时间:2017-03-26 19:00:31

标签: r string function

我有一个功能,我正在尝试对无线电格式进行分类,但是,它无法正常工作。

findFormat <- function(format) {
  currentFormat <- c(strsplit(tolower(format), " "))
  if ("christian" %in% currentFormat || "gospel" %in% currentFormat || "religious" %in% currentFormat || "religion" %in% currentFormat) {
    return("Religious")
  }
  if ("pop" %in% currentFormat || "contemporary" %in% currentFormat || "mainstream" %in% currentFormat || "top" %in% currentFormat || "hot" %in% currentFormat || "hit" %in% currentFormat) {
    return("Pop or Contemporary")
  }
  if ("rock" %in% currentFormat || "alternative" %in% currentFormat || "indie" %in% currentFormat) {
    return("Rock, Alternative, or Indie")
  }
  if ("country" %in% currentFormat || "southern" %in% currentFormat) { 
    return("Country")
  }
  if ("urban" %in% currentFormat || "hip" %in% currentFormat || "rap" %in% currentFormat || "hip-hop" %in% currentFormat) {
    return("Hip-hop")
  }
  if ("jazz" %in% currentFormat || "blues" %in% currentFormat) {
    return("Jazz or Blues")
  }
  if ("latin" %in% currentFormat || "mexican" %in% currentFormat || "international" %in% currentFormat) {
    return("International")
  }
  if ("oldies" %in% currentFormat) { 
    return("Oldies")
  }
  if ("news/talk" %in% currentFormat || "news" %in% currentFormat || "talk" %in% currentFormat || "public" %in% currentFormat) { 
    return("News and Talk")
  }
  # Default
  return("Other")
}

现在,如果我运行findFormat("rap"),它将按预期返回[1] "Hip-hop",但如果我运行findFormat("rap and rhythm"),则会获得[1] Other。我不知道为什么,因为currentFormat应该只是一个字符串向量而"rap" %in% c("rap", "and", "rhythm")返回[1] TRUE。
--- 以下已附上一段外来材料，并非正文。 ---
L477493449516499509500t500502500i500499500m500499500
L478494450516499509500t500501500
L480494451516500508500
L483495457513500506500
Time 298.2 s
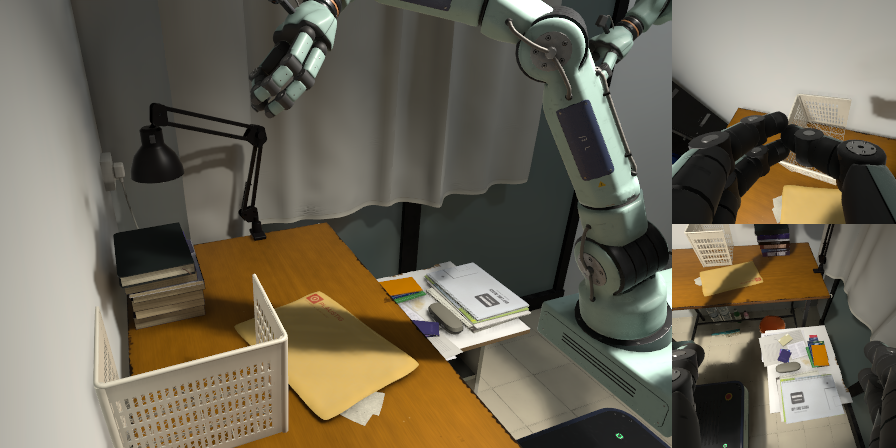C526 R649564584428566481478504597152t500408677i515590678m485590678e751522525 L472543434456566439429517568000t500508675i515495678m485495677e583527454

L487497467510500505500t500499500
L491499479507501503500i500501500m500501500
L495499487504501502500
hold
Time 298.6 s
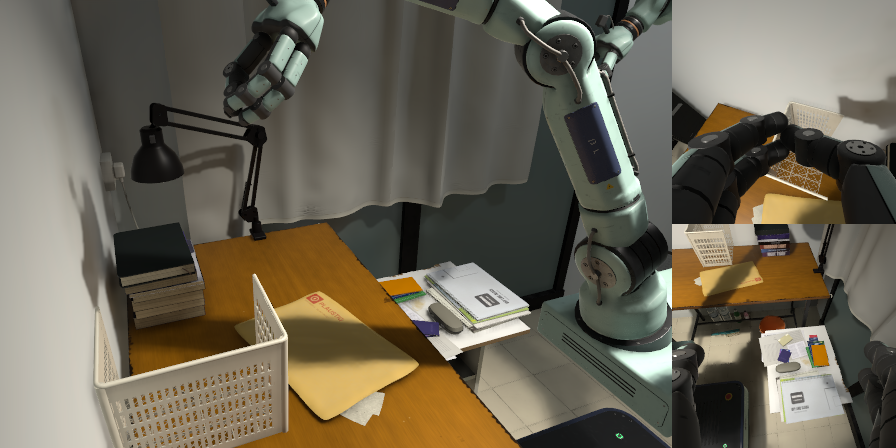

任何帮助将不胜感激!

1 个答案:

答案 0 :(得分:0)

我认为通过查找表解决这个问题可以更好地服务,或许是这样:

findFormat = function(fmt) {
  matchDT = 
    data.table(keyword = c('christian', 'gospel', 'religious', 'religion',
                           'pop', 'contemporary', 'mainstream', 'top',
                           'hot', 'hit', 'rock', 'alternative',' indie',
                           'country', 'southern', 'urban', 'hip', 
                           'hop', 'rap', 'jazz', 'blues', 'latin',
                           'mexican', 'international', 'oldies',
                           'news', 'talk'),
               format = c(rep('Religious', 4L), 
                          rep('Pop or Contemporary', 6L),
                          rep('Rock, Alternative, or Indie', 3L),
                          rep('Country', 2L), rep('Hip-Hop', 4L),
                          rep('Jazz or Blues', 2L),
                          rep('International', 3L), 'Oldies',
                          rep('News and Talk', 2L)),
               key = 'keyword')
  out = matchDT[strsplit(fmt, '[ [:punct:]]')[[1L]], nomatch = 0L]
  if (!length(out)) return('Other') else return(out$format)
}

findFormat('rap and rhythm')
# [1] "Hip-Hop"